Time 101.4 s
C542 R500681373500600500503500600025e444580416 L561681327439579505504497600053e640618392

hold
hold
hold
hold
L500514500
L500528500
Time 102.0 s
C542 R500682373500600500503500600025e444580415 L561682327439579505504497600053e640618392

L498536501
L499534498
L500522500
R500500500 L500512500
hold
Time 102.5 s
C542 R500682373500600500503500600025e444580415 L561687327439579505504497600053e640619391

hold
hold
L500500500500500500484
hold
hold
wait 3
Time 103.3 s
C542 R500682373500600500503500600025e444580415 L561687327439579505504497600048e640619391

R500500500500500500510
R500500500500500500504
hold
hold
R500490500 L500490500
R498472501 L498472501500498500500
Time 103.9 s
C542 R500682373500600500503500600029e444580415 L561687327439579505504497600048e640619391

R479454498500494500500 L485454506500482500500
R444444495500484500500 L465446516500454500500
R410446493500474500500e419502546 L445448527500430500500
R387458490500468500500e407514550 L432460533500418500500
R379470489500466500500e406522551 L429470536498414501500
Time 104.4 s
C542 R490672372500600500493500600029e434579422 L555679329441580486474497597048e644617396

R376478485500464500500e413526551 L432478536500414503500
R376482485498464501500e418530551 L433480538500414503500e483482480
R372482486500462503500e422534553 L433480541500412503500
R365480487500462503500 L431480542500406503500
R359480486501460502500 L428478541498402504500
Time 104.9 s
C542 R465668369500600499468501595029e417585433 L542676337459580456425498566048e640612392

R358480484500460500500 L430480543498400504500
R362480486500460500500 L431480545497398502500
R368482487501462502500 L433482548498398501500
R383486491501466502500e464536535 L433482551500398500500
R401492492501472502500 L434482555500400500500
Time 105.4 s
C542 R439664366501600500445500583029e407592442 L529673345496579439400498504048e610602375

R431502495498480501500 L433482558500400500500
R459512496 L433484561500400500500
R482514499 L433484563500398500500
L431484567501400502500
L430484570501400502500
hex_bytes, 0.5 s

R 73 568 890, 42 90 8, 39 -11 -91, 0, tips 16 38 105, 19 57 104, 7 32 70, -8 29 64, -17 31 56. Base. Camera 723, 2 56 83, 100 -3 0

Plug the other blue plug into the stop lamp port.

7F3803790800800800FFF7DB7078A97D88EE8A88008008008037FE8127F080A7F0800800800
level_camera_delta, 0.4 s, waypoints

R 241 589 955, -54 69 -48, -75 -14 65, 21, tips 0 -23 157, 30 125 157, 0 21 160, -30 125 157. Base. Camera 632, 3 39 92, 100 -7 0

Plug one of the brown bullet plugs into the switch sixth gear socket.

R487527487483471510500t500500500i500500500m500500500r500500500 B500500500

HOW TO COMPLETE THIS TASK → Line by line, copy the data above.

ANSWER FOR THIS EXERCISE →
Time 101.4 s
C542 R500681373500600500503500600025e444580416 L561681327439579505504497600053e640618392

hold
hold
hold
hold
L500514500
L500528500
Time 102.0 s
C542 R500682373500600500503500600025e444580415 L561682327439579505504497600053e640618392

L498536501
L499534498
L500522500
R500500500 L500512500
hold
Time 102.5 s
C542 R500682373500600500503500600025e444580415 L561687327439579505504497600053e640619391

hold
hold
L500500500500500500484
hold
hold
wait 3
Time 103.3 s
C542 R500682373500600500503500600025e444580415 L561687327439579505504497600048e640619391

R500500500500500500510
R500500500500500500504
hold
hold
R500490500 L500490500
R498472501 L498472501500498500500
Time 103.9 s
C542 R500682373500600500503500600029e444580415 L561687327439579505504497600048e640619391

R479454498500494500500 L485454506500482500500
R444444495500484500500 L465446516500454500500
R410446493500474500500e419502546 L445448527500430500500
R387458490500468500500e407514550 L432460533500418500500
R379470489500466500500e406522551 L429470536498414501500
Time 104.4 s
C542 R490672372500600500493500600029e434579422 L555679329441580486474497597048e644617396

R376478485500464500500e413526551 L432478536500414503500
R376482485498464501500e418530551 L433480538500414503500e483482480
R372482486500462503500e422534553 L433480541500412503500
R365480487500462503500 L431480542500406503500
R359480486501460502500 L428478541498402504500
Time 104.9 s
C542 R465668369500600499468501595029e417585433 L542676337459580456425498566048e640612392

R358480484500460500500 L430480543498400504500
R362480486500460500500 L431480545497398502500
R368482487501462502500 L433482548498398501500
R383486491501466502500e464536535 L433482551500398500500
R401492492501472502500 L434482555500400500500
Time 105.4 s
C542 R439664366501600500445500583029e407592442 L529673345496579439400498504048e610602375

R431502495498480501500 L433482558500400500500
R459512496 L433484561500400500500
R482514499 L433484563500398500500
L431484567501400502500
L430484570501400502500
hex_bytes, 0.5 s

R 73 568 890, 42 90 8, 39 -11 -91, 0, tips 16 38 105, 19 57 104, 7 32 70, -8 29 64, -17 31 56. Base. Camera 723, 2 56 83, 100 -3 0

Plug the other blue plug into the stop lamp port.

7F3803790800800800FFF7DB7078A97D88EE8A88008008008037FE8127F080A7F0800800800
level_camera_delta, 0.4 s, waypoints

R 241 589 955, -54 69 -48, -75 -14 65, 21, tips 0 -23 157, 30 125 157, 0 21 160, -30 125 157. Base. Camera 632, 3 39 92, 100 -7 0

Plug one of the brown bullet plugs into the switch sixth gear socket.

R487527487483471510500t500500500i500500500m500500500r500500500 B500500500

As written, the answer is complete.